Choose a tag to compare

@Gheop Gheop released this 10 Apr 15:27
· 177 commits to main since this release

Highlights

  • 🎤 Voice chat (push-to-talk) — talk to your cats instead of typing. Hold the mic button next to the chat entry, or simply hold Space while the entry is focused (like `/voice` in Claude Code). Release to auto-transcribe and send.
  • 🔒 100% local & private — STT runs on-device via faster-whisper.
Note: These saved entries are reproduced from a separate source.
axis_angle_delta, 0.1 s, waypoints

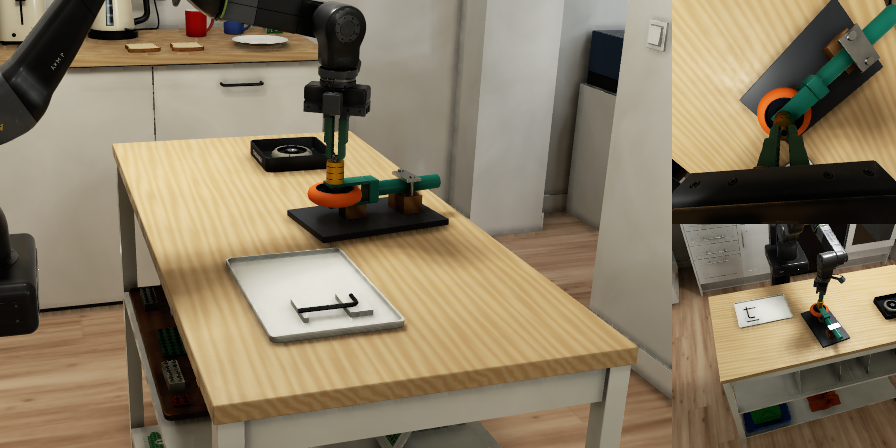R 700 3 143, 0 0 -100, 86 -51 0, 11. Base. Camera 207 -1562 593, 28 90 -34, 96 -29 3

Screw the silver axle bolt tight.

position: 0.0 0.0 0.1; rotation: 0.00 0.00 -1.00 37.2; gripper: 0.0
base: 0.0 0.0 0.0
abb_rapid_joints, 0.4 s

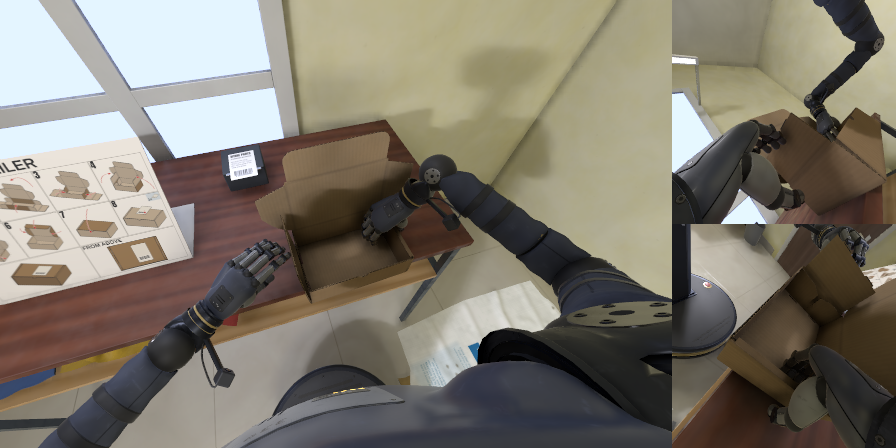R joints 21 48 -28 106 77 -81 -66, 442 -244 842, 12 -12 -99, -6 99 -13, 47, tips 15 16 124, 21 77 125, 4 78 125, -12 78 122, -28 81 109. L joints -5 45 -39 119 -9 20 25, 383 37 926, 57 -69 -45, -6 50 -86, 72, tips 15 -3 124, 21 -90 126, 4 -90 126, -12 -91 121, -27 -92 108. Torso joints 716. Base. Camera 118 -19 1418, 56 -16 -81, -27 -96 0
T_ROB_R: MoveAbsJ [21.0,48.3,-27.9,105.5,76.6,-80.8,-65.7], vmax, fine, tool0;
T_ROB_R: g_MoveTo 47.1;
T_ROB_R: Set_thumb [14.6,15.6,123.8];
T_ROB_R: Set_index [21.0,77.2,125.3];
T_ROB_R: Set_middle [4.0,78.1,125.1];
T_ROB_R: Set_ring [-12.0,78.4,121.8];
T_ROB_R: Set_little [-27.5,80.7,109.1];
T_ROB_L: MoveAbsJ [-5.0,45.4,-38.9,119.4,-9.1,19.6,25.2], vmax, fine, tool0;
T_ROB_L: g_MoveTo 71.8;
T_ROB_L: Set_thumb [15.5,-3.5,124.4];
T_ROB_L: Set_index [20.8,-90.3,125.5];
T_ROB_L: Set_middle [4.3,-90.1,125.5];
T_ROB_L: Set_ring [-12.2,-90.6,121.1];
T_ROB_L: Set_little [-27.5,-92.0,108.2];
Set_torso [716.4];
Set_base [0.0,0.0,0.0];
Nothing is sent to any cloud for transcription.
  • GPU auto-detection — CUDA float16 if available, CPU int8 otherwise.
  • 🎚️ Whisper model picker in Settings — 7 models from `tiny` (39 MB, CPU) to `large-v3` (1.5 GB, GPU), annotated with size and recommended device. Changes take effect immediately.
  • 🚀 Model preload at startup — if the selected model is cached, it loads in the background during cat spawn so the first recording is instant.
  • 🔑 Token refresh feedback — animated braille spinner + localized message during Claude OAuth refresh (no more silent `...`).
  • 🏃 Instant click on startup — fixed a 4–5 s freeze where clicking a cat did nothing during the first seconds. All heavy per-cat setup (sprite loading, anim offsets, pixel-scan, chat backend creation) now runs in background threads.

Install

```bash
pip install catai-linux

Optional: adds ~100 MB of deps (faster-whisper + CTranslate2) for voice chat

pip install catai-linux[voice]
```

Then enable voice via `--voice` CLI flag or the Settings checkbox.